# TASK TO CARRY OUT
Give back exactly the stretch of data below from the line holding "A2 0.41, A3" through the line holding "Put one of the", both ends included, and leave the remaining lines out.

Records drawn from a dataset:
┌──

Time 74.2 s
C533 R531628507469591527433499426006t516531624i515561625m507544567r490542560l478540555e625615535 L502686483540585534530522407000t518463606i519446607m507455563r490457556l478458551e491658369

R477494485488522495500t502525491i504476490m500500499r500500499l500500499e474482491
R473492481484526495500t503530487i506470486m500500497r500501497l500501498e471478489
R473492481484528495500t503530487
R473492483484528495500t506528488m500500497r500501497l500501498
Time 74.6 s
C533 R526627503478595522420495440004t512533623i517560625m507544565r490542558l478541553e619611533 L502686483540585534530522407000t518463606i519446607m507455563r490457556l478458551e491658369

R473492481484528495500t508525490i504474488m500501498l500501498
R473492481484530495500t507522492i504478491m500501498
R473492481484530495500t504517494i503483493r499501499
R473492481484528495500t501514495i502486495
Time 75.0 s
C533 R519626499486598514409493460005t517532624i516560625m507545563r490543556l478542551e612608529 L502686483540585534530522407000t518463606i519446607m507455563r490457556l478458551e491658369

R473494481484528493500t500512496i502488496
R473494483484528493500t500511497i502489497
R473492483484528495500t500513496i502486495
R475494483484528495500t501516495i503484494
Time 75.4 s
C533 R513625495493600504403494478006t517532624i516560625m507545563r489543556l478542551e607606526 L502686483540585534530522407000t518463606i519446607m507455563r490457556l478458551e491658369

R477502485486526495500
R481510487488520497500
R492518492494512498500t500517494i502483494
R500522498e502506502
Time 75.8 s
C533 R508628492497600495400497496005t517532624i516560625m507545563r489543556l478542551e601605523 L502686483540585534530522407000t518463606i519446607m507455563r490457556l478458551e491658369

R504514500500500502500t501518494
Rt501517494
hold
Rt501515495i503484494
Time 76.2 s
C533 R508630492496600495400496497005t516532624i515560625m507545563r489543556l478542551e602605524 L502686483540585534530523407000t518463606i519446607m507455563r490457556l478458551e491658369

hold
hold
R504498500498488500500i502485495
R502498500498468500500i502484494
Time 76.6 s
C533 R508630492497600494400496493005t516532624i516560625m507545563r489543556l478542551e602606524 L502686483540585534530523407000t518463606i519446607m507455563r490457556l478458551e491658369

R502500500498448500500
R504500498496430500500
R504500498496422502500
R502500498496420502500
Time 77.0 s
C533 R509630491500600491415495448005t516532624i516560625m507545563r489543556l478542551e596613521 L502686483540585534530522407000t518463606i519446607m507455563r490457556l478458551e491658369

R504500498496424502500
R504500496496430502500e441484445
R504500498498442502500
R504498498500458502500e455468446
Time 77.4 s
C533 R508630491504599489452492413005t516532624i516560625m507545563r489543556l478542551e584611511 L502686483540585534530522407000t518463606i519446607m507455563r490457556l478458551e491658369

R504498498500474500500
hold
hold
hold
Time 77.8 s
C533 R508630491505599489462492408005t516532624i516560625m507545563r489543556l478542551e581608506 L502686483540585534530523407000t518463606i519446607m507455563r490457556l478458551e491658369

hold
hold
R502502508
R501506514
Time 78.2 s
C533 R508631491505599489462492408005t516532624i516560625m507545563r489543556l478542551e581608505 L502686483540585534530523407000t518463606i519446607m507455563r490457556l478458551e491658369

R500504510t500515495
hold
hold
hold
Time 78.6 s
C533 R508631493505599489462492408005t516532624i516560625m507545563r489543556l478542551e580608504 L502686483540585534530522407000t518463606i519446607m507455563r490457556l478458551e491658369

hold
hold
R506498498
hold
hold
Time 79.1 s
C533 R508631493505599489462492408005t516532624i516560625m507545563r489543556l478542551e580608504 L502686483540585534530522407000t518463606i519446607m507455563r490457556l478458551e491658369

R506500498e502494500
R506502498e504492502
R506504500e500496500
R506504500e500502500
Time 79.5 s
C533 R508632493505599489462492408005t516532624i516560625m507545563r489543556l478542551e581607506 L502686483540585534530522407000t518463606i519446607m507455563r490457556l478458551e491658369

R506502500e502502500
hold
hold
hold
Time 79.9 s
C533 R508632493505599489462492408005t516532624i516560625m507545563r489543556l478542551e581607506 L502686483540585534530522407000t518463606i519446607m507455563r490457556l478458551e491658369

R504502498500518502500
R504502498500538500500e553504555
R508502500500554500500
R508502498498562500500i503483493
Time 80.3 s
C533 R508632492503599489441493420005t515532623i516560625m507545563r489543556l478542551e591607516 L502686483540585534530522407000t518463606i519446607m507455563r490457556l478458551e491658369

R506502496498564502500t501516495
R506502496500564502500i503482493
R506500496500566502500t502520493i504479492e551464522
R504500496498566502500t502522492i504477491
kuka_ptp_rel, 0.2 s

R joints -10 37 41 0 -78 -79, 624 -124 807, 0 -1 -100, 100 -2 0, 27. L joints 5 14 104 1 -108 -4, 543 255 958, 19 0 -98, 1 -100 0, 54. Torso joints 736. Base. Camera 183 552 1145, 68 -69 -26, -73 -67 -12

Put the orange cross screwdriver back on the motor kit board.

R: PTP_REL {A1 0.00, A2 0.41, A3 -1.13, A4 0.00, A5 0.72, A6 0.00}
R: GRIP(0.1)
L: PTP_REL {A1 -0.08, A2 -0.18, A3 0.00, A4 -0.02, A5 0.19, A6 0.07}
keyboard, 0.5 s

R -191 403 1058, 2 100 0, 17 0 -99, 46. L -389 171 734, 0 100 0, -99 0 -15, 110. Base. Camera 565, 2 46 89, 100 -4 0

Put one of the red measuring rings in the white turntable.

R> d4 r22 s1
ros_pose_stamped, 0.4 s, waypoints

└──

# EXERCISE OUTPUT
R: PTP_REL {A1 0.00, A2 0.41, A3 -1.13, A4 0.00, A5 0.72, A6 0.00}
R: GRIP(0.1)
L: PTP_REL {A1 -0.08, A2 -0.18, A3 0.00, A4 -0.02, A5 0.19, A6 0.07}
keyboard, 0.5 s

R -191 403 1058, 2 100 0, 17 0 -99, 46. L -389 171 734, 0 100 0, -99 0 -15, 110. Base. Camera 565, 2 46 89, 100 -4 0

Put one of the red measuring rings in the white turntable.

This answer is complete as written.